What to expect from counselling sessions

If you haven’t been to counselling before you may be unsure of what to expect, so I’m hoping to take away some of the mystery by offering an insight into what happens during sessions.

Firstly, it is worth remembering that counselling is a talking therapy.  I may ask you questions for clarification or as a prompt, but you are expected to do most of the talking!
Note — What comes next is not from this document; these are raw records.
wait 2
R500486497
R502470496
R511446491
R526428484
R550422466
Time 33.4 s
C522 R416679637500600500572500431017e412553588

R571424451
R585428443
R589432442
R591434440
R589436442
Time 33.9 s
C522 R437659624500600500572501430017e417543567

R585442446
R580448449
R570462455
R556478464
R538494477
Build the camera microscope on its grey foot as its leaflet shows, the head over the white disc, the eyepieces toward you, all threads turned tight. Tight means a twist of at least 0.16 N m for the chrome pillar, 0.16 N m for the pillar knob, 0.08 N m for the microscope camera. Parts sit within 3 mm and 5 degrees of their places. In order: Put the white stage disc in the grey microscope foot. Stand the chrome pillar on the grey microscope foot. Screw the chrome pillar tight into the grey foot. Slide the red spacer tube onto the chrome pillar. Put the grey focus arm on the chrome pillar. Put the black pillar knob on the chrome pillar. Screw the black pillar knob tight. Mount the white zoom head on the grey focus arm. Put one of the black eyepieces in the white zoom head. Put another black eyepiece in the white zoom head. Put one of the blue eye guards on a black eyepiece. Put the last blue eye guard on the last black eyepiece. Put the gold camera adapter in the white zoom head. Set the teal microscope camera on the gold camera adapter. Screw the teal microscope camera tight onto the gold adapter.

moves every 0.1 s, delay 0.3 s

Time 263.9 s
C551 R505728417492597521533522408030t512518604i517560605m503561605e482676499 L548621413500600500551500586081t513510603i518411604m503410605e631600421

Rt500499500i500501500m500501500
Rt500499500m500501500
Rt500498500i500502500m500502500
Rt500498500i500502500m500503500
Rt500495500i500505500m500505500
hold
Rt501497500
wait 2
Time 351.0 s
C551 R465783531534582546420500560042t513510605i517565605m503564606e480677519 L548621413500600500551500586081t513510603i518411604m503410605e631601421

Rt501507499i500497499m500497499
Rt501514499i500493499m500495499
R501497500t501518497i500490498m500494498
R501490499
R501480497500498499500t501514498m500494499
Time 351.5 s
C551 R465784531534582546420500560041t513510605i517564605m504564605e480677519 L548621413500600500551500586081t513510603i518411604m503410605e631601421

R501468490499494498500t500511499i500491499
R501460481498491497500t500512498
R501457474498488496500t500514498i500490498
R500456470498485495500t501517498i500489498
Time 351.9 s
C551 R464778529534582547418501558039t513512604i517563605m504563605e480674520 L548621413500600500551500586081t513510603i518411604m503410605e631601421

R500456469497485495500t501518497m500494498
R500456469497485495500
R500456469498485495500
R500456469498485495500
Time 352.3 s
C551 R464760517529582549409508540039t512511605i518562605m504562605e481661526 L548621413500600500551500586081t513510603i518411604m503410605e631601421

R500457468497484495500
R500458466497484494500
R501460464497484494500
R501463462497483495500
The aim of counselling is to provide you with a confidential relationship to explore personal issues in a safe environment.  The counsellor’s role is to help you through this process, without judgement or telling you what to do, by attempting to understand your experience from your personal perspective.  However, if advice is what you want, I can provide you with details of organisations that may help.

The first session
During the first session we will go through the counselling agreement (contract), which outlines the boundaries in our counselling relationship (you will be sent a copy of your counselling agreement to look at before your first session).  We will also talk about what has brought you to counselling, what you would like to get out of our sessions, and how we might work together to best support you get to where you want to be.  This first session gives us a chance to find out whether we feel we could work well together.  After the first session, you may decide that counselling isn’t for you, or that I’m not the right counsellor for you.  If this is the case, you are under no obligation to have any further sessions.

The following sessions
In subsequent sessions, you are free to talk about whatever you wish to bring.  These are your sessions, so I don’t set an agenda or tell you what to talk about – I just meet you where you are at that moment in time and we take it from there.  Counselling tends to be more effective if attended on a weekly basis, as each session builds on the work of the previous session, and long gaps between sessions can cause a loss of momentum and can make it harder for you to progress.  Counselling can also be a long process, and so you need to be committed to attending regularly to achieve the full benefit from it. As a guide, a minimum of 6 sessions is recommended to begin with.

The last session
​The end of therapy is important, as it gives us a chance to reflect on your journey – how far you have come, what has worked, what hasn’t, what you’ve learned, and how you move forward.  It allows us to bring everything to a close and to say goodbye.